Date : Sun, 10 May 2015 18:49:42 +0100
From : julianbrown99@... (Julian Brown)
Subject: The mythical chunky graphics mode
Hi,
A while ago I happened across a page that describes how to set up a
"chunky" graphics mode on the BBC micro:
http://modelb.bbcmicro.com/tech-chunky.html
I've been experimenting with this idea, but hitting some very strange
failures: basically "chunky" mode works fine in an emulator (b-em v2.2 on
Linux, to be specific), but on real hardware -- depending on the BBC model
-- it either doesn't work at all, or works only with some caveats. I'm
using the composite video outputs of my beebs (with colour burst enabled),
attached to an LCD TV/monitor.
On a Master:
* Initialising a "chunky" mode using the low-speed CRTC clock (modes 4/5/6)
works fine.
* Initialising a "chunky" mode using the high-speed CRTC clock (modes
0/1/2) gives the expected result for every other byte, but the in-between
bytes are scrambled: this is partially explained by
http://beebwiki.mdfs.net/Address_translation (the XOR'ing of the MA6 line
with the 1MHz clock), but the logic in the Master's CRTC MUX appears to be
more complicated: either MA6 or MA7 is toggled, depending on the value of
RA0. (Our supposition is that this is because there are more rows in the
Master's DRAM chips to refresh).
This is understandable (though not behaviour that is emulated correctly by
b-em!), but means that a true "high-resolution" chunky mode is impossible
on the Master.
So, I thought I'd try on a Model B instead, only to find that the technique
does not work *at all* there! I expected low-speed CRTC-clock "chunky" mode
to work as-is, as it does on the Master, and for high-speed CRTC-clock mode
to work also, albeit with the 6th address bit toggled on every other byte.
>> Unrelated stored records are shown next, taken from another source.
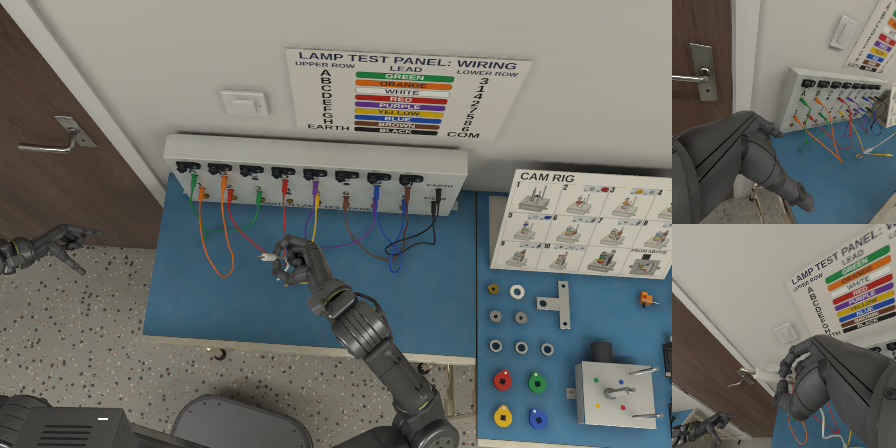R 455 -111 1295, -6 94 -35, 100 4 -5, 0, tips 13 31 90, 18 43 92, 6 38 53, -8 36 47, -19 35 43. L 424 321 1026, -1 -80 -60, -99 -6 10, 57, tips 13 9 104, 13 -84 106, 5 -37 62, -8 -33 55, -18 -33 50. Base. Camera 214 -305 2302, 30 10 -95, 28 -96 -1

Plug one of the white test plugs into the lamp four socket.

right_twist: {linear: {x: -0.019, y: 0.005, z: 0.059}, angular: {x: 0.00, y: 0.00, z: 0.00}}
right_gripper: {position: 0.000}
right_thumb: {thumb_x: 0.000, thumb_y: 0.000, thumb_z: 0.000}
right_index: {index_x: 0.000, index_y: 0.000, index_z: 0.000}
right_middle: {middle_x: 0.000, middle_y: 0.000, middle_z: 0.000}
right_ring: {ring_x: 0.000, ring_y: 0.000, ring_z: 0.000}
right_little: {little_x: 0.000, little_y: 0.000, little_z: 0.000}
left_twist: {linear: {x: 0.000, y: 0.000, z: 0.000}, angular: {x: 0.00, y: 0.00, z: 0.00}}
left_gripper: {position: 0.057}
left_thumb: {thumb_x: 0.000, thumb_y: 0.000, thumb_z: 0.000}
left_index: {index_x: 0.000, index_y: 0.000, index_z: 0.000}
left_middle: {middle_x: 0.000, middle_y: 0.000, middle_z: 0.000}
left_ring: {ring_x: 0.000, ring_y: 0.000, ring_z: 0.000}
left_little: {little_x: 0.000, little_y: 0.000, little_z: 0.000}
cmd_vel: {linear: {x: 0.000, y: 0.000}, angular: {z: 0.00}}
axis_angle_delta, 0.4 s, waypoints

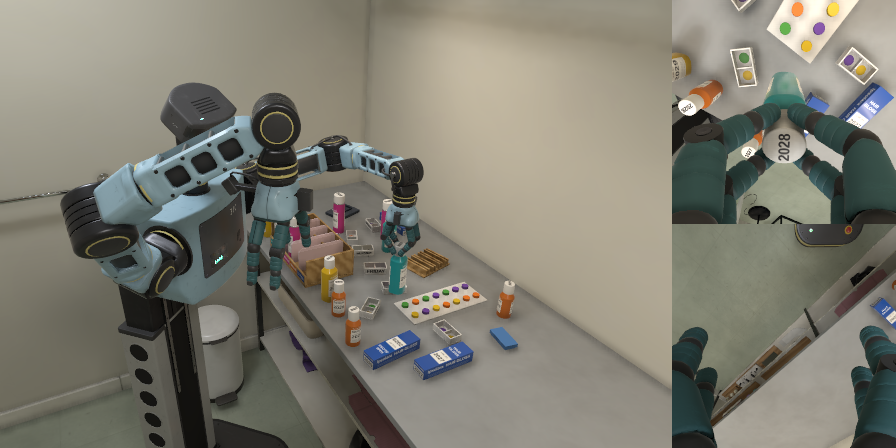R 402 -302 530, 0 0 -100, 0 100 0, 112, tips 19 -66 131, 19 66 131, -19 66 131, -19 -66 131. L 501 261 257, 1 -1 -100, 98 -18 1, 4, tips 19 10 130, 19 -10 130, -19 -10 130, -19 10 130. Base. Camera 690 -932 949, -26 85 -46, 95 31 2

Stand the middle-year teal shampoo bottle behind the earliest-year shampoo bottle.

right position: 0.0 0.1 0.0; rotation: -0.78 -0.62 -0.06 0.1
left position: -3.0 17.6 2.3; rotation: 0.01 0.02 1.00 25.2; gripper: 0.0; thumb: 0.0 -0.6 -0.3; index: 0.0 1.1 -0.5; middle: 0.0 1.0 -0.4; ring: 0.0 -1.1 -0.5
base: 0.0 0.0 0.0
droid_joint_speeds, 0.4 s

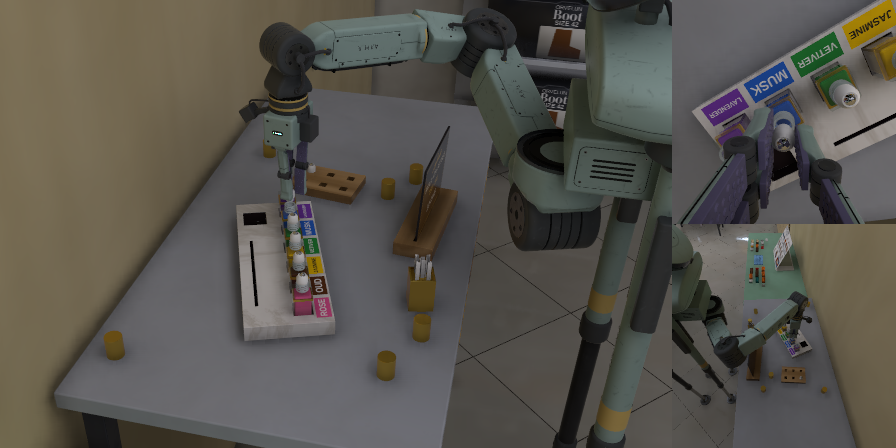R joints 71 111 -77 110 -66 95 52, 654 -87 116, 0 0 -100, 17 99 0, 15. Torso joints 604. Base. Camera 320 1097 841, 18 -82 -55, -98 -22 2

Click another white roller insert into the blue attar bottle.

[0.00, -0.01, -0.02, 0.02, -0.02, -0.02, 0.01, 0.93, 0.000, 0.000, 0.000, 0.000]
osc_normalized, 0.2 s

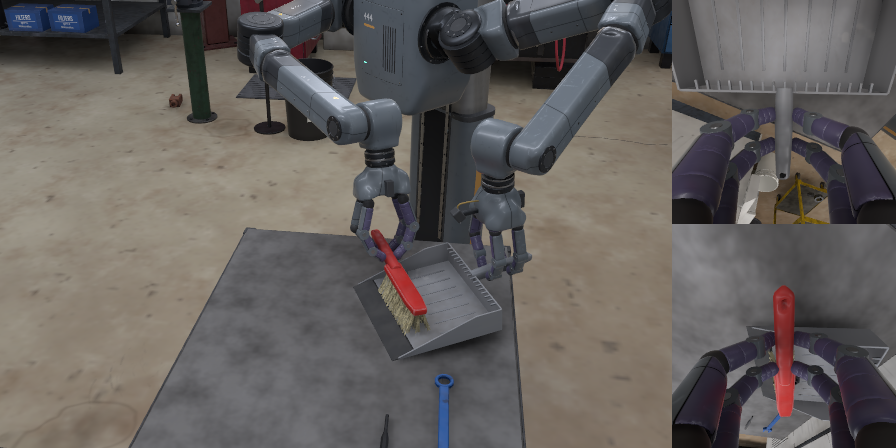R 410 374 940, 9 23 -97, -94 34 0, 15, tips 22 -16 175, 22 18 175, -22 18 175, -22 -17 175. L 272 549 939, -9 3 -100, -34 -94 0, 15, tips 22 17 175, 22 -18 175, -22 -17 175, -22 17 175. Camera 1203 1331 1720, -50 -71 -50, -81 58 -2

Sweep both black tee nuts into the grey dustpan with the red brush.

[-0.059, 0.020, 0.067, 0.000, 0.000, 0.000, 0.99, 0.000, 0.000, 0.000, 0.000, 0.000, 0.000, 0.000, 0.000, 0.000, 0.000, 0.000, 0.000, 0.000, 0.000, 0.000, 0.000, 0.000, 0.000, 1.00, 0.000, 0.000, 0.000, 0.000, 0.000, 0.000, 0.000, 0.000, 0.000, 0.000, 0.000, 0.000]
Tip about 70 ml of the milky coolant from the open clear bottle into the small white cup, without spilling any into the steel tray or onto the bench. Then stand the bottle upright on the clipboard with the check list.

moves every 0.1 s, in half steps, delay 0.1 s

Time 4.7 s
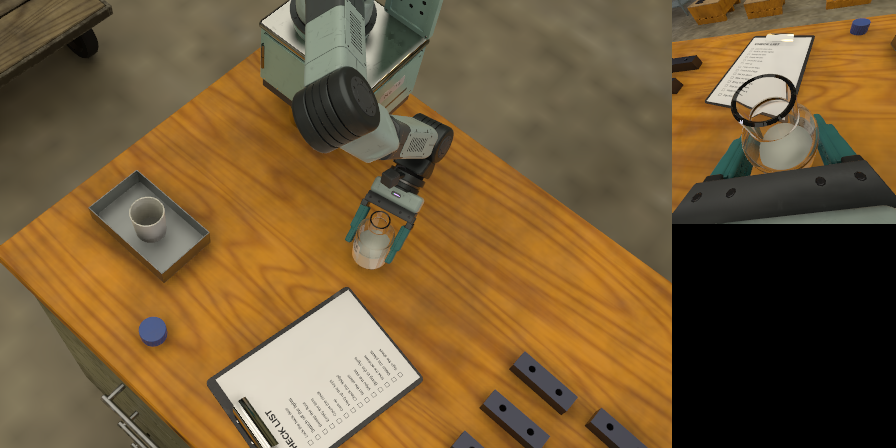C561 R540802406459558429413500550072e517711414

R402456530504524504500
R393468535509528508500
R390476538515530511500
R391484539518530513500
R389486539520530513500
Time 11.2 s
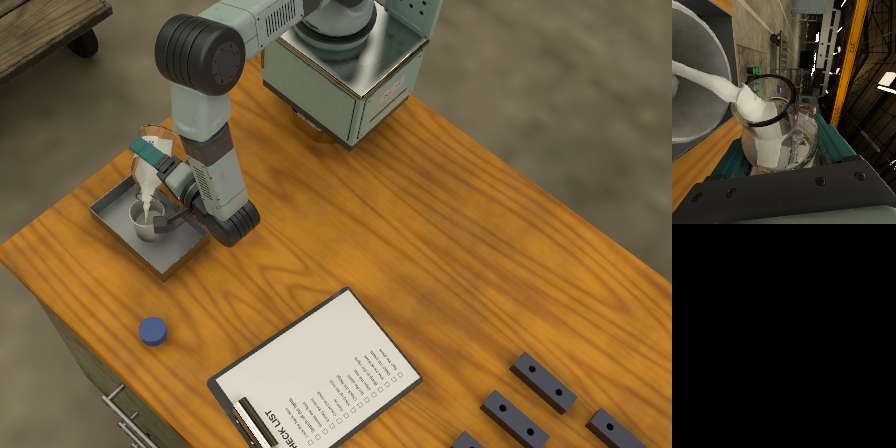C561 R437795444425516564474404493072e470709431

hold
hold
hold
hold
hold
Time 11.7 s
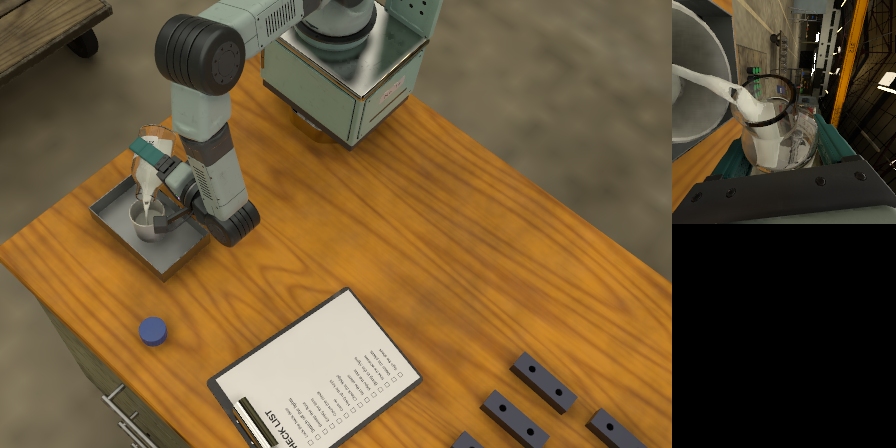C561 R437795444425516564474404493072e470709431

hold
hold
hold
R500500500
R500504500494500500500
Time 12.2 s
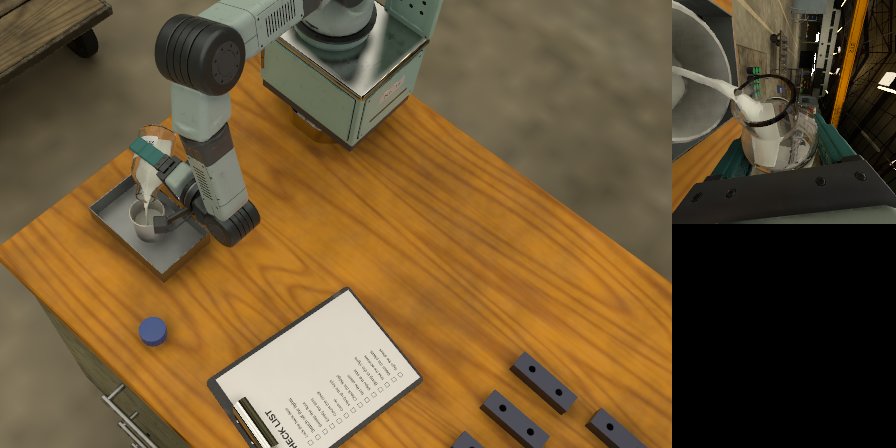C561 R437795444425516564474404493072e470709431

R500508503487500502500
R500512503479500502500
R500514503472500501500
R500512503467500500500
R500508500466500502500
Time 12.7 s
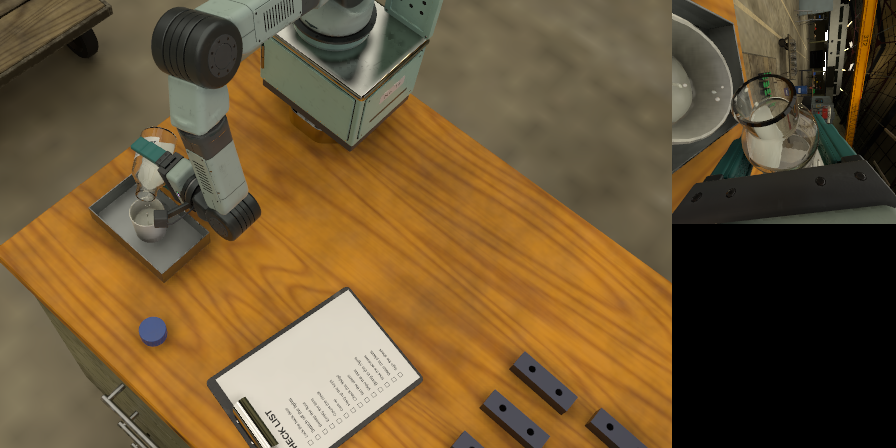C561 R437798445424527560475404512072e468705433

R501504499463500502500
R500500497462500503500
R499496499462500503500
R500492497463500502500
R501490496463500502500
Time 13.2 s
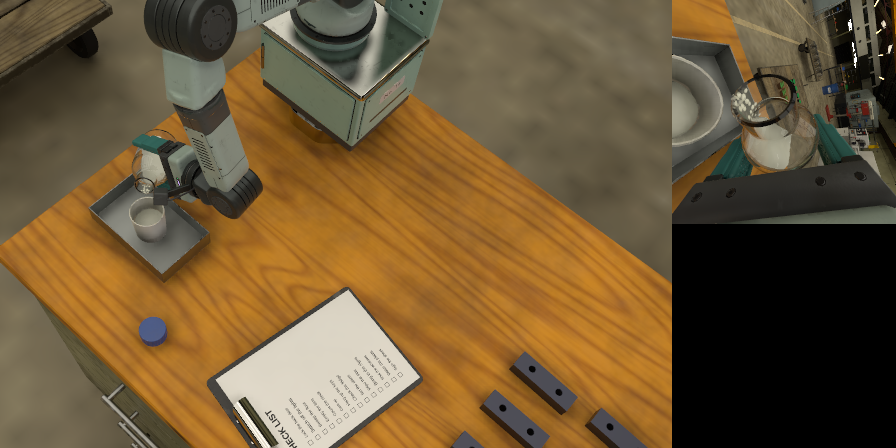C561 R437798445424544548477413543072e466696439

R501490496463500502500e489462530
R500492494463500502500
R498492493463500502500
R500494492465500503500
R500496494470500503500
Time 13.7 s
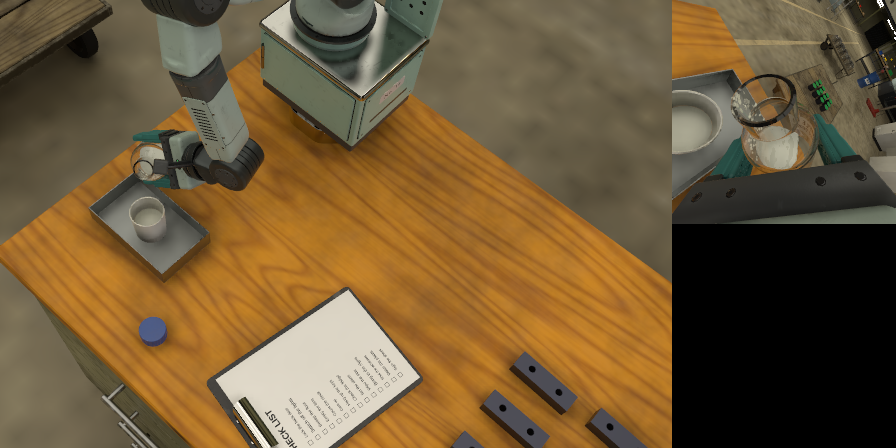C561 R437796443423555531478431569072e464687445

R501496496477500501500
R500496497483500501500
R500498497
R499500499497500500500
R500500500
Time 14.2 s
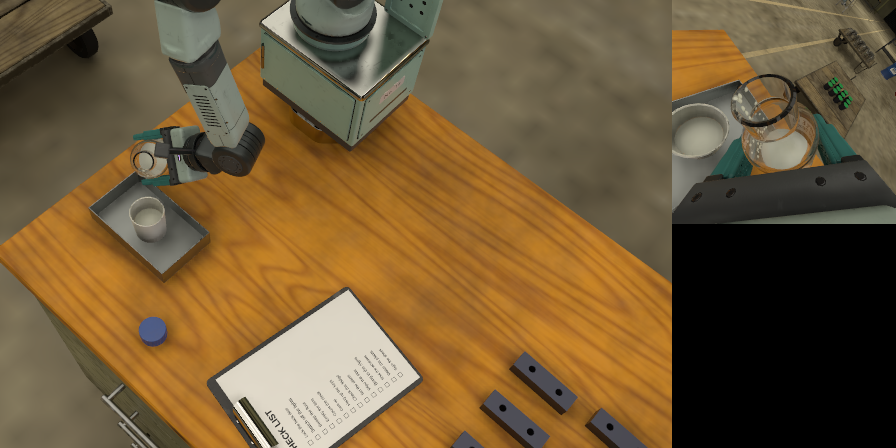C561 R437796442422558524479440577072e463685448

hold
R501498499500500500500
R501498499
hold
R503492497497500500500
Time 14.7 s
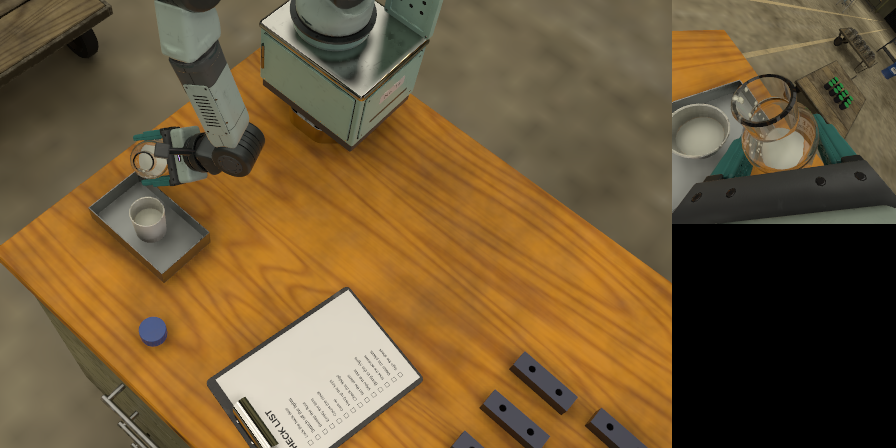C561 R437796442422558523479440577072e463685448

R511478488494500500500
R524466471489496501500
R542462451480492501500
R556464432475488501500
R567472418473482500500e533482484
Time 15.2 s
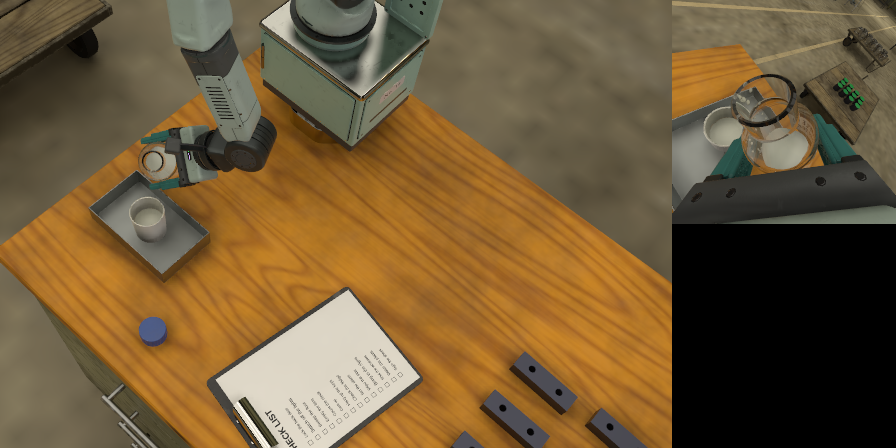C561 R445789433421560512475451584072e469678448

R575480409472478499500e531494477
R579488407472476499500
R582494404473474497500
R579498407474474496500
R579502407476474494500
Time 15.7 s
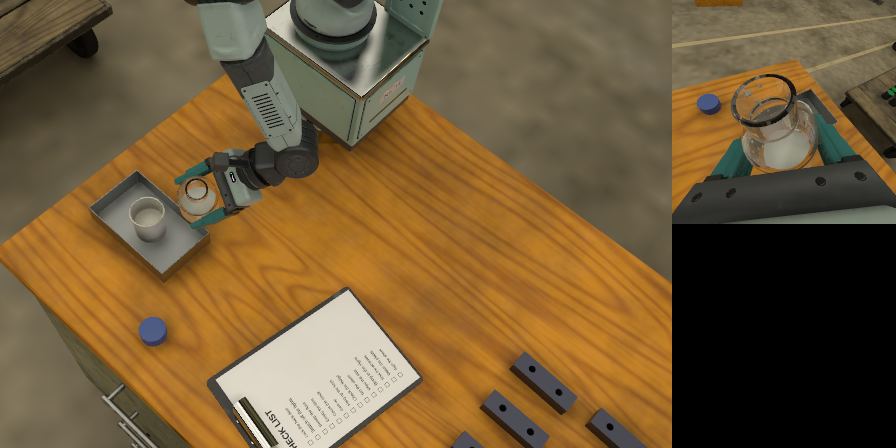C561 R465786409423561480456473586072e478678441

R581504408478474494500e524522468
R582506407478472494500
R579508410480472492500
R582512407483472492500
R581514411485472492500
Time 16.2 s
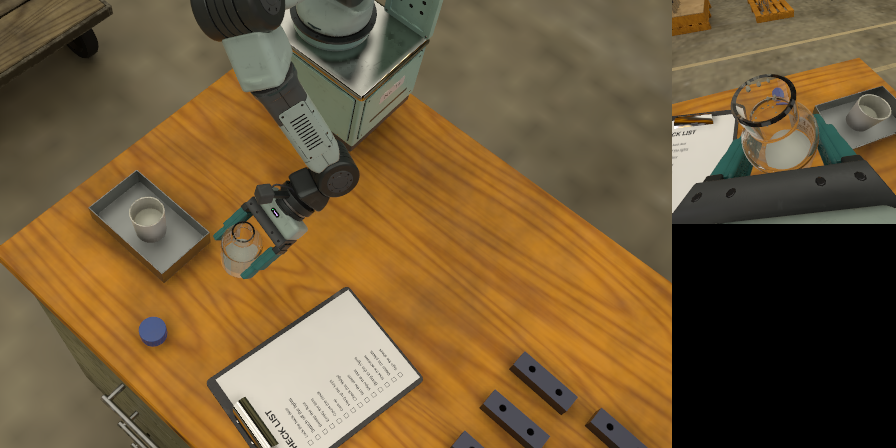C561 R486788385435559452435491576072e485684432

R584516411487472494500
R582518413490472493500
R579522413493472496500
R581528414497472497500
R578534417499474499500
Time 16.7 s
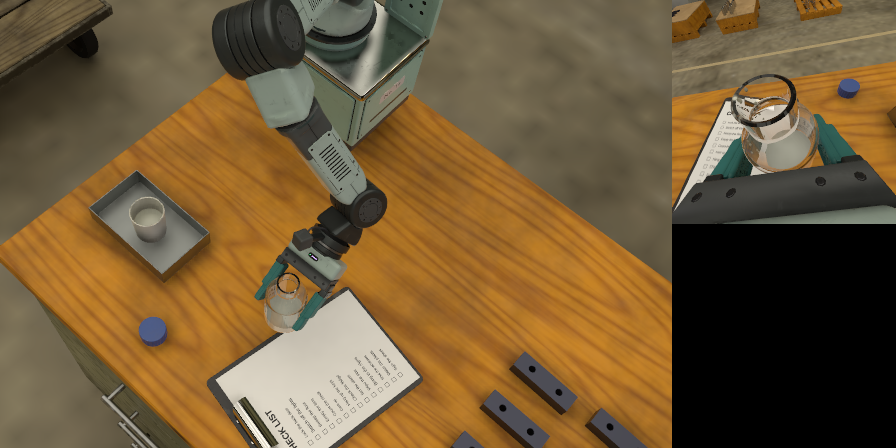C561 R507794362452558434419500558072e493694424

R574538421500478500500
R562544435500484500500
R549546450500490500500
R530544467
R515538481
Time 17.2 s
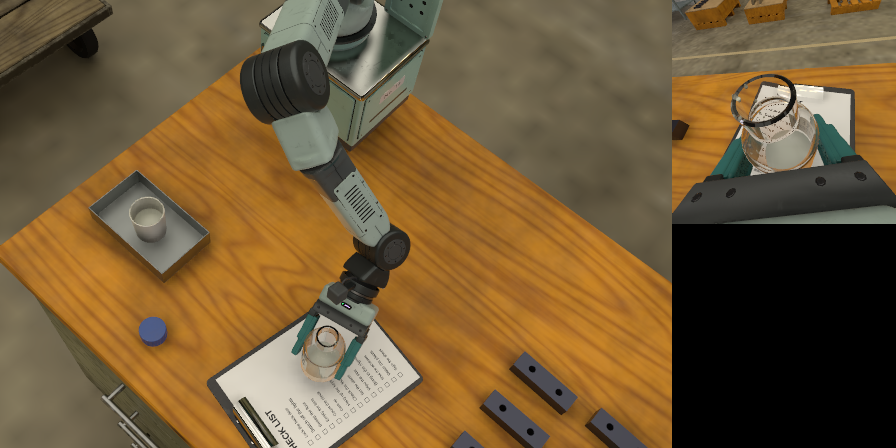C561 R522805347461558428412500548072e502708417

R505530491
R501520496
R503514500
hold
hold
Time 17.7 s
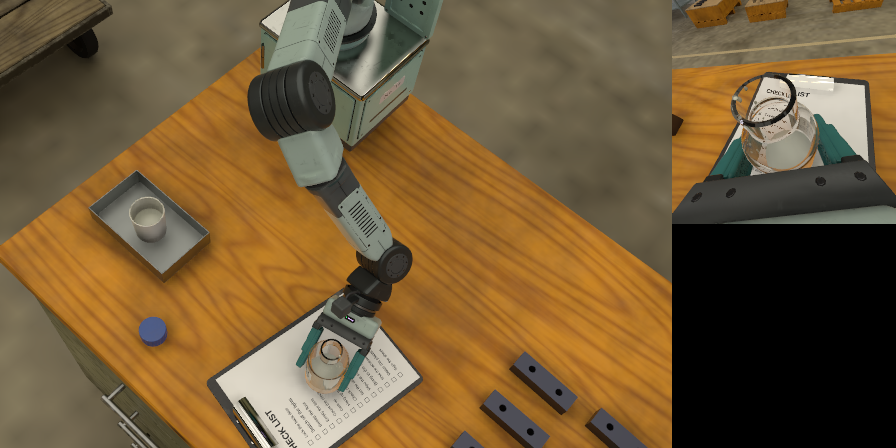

This would have given a usable result, if mildly awkward.
But, it seems that the horizontal and/or vertical sync pulses are getting
corrupted somehow, simply through asserting TTXVDU in a given mode.
You can try this yourself easily enough from BASIC (at your own risk!):
e.g. something like,
10 MODE4
20 VDU23,0,12,&28,0,0,0,0,0,0
30 FOR A%=&7C00 TO &7FFF
40 ?A%=255
50 NEXT
Rather than the expected solid-white screen, this gives a signal that my
monitor (at least) cannot lock onto.
A friend and I have been staring at the schematic for a while, and can't
make any sense of this! Does anyone know what's going on? Has anyone ever
got this working? Why does it work on the Master (even as far as it does),
if not the Model B?
(Possible ideas: IC15 sinks all the current from D0-D7, leaving IC6 (Video
ULA) in a strange state, or IC5 (SAA5050) emits non-zero nonsense on its
RGB outputs and IC6 just OR's them together with its own RGB values --
expecting the former to be zero when bit 1 of the video ULA control
register is zero -- instead of muxing them properly? Neither of those would
really explain why the syncs are getting broken though, I don't think.)